Ricardo José Torres
Mestrando em Jornalismo no POSJOR e pesquisador do objETHOS

A história do jornalismo demonstra a sua capacidade de adaptação às novas possibilidades tecnológicas, culturais e econômicas, por meio de processos que envolvem os jornalistas, os meios de produção e a sociedade. Atualmente, estamos vivenciando a constituição de um ecossistema midiático que apresenta novas perspectivas para a atividade jornalística. Entretanto, não podemos perder de vista os princípios e valores essenciais do jornalismo que se consolidaram ao longo dos anos. A busca pela verdade, as diretrizes éticas e o debate das problemáticas sociais constituem a credibilidade da função jornalística e refletem diretamente na sua relevância.

Na comunicação analógica, encontrávamos um cenário de escassez de informação e lucros astronômicos. Atualmente, as múltiplas plataformas digitais descentralizam e horizontalizam as informações, além de fornecer outra dinâmica ao conteúdo jornalístico, que altera a relação entre os meios produtores e seus públicos. A função de filtro de representação da verdade não está somente no que disseminam os veículos de comunicação tradicionais. A relevância dos conteúdos pode ser questionada e as angulações das temáticas podem ser avaliadas. Essa configuração redimensiona a prática jornalística mas não interfere na sua relevância social e no seu papel enquanto produtor de conteúdo relevante.
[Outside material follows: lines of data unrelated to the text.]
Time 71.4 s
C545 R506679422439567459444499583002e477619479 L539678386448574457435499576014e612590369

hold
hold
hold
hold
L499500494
Independente do suporte em que irá se disseminar o jornalismo, a busca pela relevância deve ser um dos balizadores centrais da produção do conteúdo. No objetivo de atrair a atenção do público, o jornalista deve refletir também sobre os efeitos que essa informação irá gerar no contexto social e no cotidiano dos indivíduos. Acredito que esse seja o grande desafio para os jornalistas atualmente, diante das inúmeras informações como atrair a atenção e manter o compromisso com os parâmetros relacionados a relevância. Sem falar no desafio apresentado pelas adaptações culturais e pela quebra de alguns paradigmas que permaneceram intactos durante décadas.

Quem decide o que é relevante?  

Na “missão” de conjugar a atenção do público com os parâmetros jornalísticos, o que fica evidente são algumas implicações desafiadoras para os jornalistas que envolvem: O que o público quer? (Nem sempre é o que o público precisa) E o que o público precisa? (Nem sempre está ligado aos interesses dos veículos de comunicação ou dos próprios jornalistas). Neste sentido, o conceito de relevância está atrelado ao equilíbrio desses interesses onde o que deve prevalecer são os interesses dos cidadãos.

Na ânsia de oferecer as suas pautas, muitos jornalistas perdem de vista o referencial de que o mínimo (oferecer informações relacionadas ao contexto social pautadas na apuração) pode ser o máximo. Entre as perdas e ganhos do cotidiano do jornalismo, uma boa pauta acaba perdendo espaço, pois, na dinâmica de mercado a quantidade supera a qualidade e a utilidade da informação perde espaço para sua expectativa de venda.

Quando nos referimos a informações públicas ligadas a investigações, as práticas policiais e judiciais parecem suplantar as técnicas jornalísticas. Documentos jurídicos e policiais são propagados como verdades absolutas e estão presentes regularmente nos debates propostos pelo jornalismo. Mesmo diante da infinidade de fontes de informação o que continua sendo recorrente é a utilização de fontes oficiais. As iniciativas de transparência dos órgãos públicos em todas as esferas ainda não surtiram efeito na prática jornalística que continua tendo dificuldades para filtrar os dados relevantes para sociedade.

Nem toda produção de um jornalista será relevante, mas apenas o que for relevante poderá ser considerado jornalismo. Claro que temas que em um primeiro momento parecem banais podem se tornar boas matérias se levarem em conta as técnicas jornalísticas e explorarem as suas potencialidades.